Course materials and recommended or required readings
The recommended textbook is:
Quantitative Risk Management: Concepts, Techniques and Tools - Revised Edition Alexander J. McNeil, Rüdiger Frey, and Paul Embrechts Series: Princeton Series in Finance
Exam(s) in session
January exam session
- In-person
written exam ( open-ended questions ) AND oral exam
August-September exam session
- In-person
written exam ( open-ended questions ) AND oral exam
Written work / report
Further information:
Depending on the number of participants, the final grade will be determined by
- either a final written exam in January, mixing up practical exercises and theoretical questions,
- or a group assignment to be presented at the end of the semester, over the same content.

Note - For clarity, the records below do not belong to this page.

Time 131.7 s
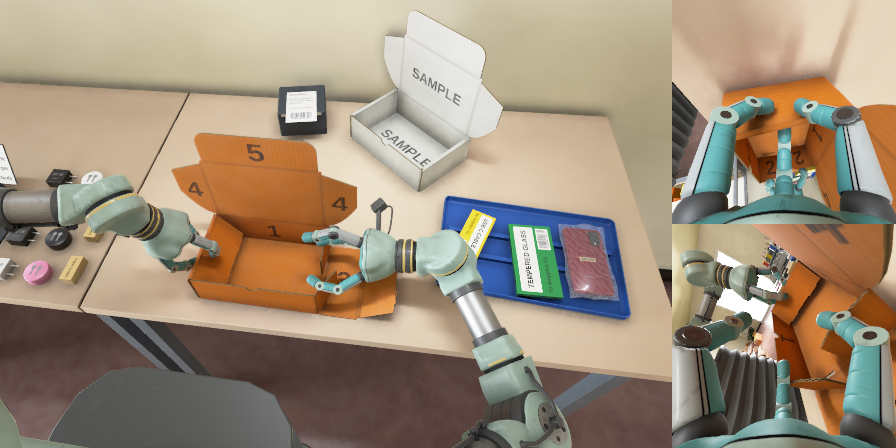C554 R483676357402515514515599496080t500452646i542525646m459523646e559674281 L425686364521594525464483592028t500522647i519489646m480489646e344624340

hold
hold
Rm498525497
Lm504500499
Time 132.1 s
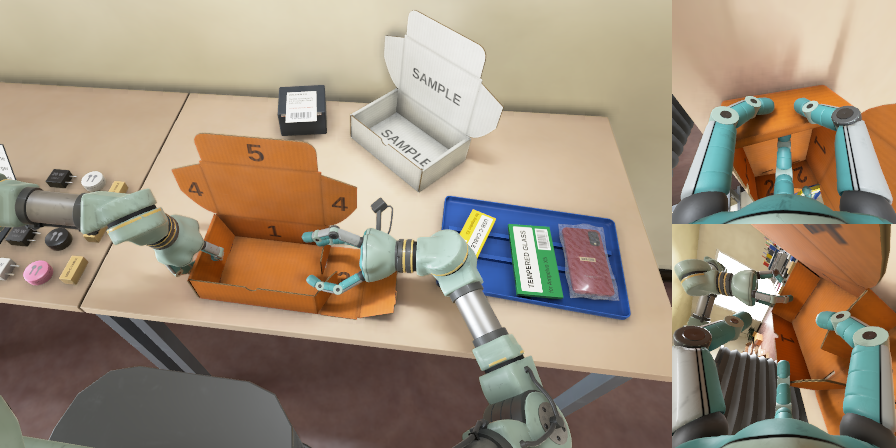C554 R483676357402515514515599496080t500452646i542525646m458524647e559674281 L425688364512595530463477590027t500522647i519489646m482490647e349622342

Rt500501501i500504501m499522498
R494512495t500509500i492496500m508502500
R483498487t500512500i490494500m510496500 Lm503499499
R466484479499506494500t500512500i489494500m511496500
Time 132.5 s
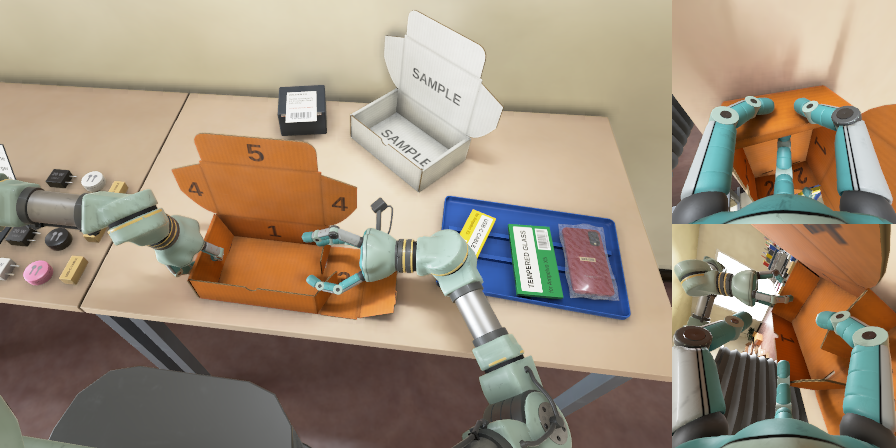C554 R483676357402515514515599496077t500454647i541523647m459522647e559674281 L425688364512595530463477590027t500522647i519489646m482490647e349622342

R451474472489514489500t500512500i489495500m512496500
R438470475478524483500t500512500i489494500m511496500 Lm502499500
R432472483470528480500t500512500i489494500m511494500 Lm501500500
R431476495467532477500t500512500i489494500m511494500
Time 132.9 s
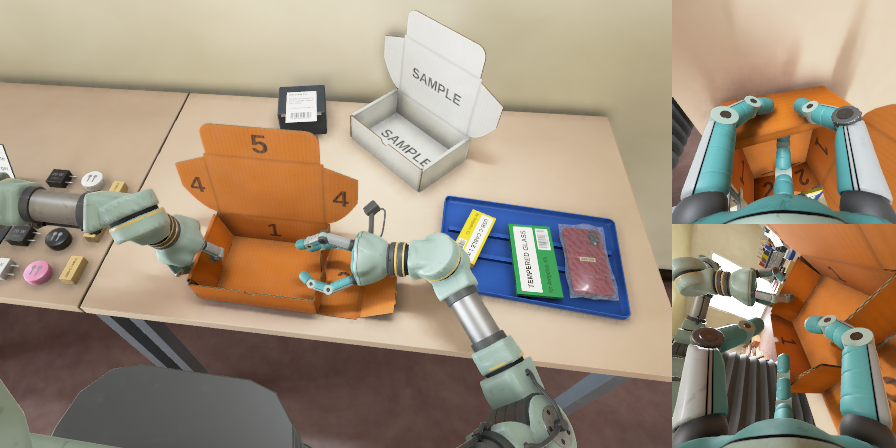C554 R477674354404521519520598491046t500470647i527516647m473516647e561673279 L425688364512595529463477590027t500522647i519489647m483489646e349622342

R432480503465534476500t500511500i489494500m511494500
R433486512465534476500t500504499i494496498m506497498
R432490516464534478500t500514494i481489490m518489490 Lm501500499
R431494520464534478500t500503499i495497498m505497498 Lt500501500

Exact evaluation modalities will be presented at the beginning of the course.
The second session is an oral exam with preparation time. This exam counts for 100% of the final grade (no transfer of the grade for the group work from one session to the other).
Work placement(s)
none
Organisational remarks and main changes to the course
Contacts
Main lecturer: Prof. J. Hambuckers
Teaching assistant: P. Hubner
Association of one or more MOOCs
Items online
online notes
The core materials for the course consist of the required textbook readings. Lecture notes will be available on the course web page (on lol@). Other items such as problem sets will also be available on the course web page. Some additional readings on materials related to the course over the term may be provided throughout the course via the course web page.